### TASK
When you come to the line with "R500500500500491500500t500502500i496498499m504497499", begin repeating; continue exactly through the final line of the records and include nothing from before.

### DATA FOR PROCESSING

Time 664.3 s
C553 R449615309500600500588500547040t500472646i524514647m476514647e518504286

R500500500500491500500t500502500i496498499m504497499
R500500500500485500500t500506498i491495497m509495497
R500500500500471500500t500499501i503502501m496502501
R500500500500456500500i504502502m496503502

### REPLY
R500500500500491500500t500502500i496498499m504497499
R500500500500485500500t500506498i491495497m509495497
R500500500500471500500t500499501i503502501m496502501
R500500500500456500500i504502502m496503502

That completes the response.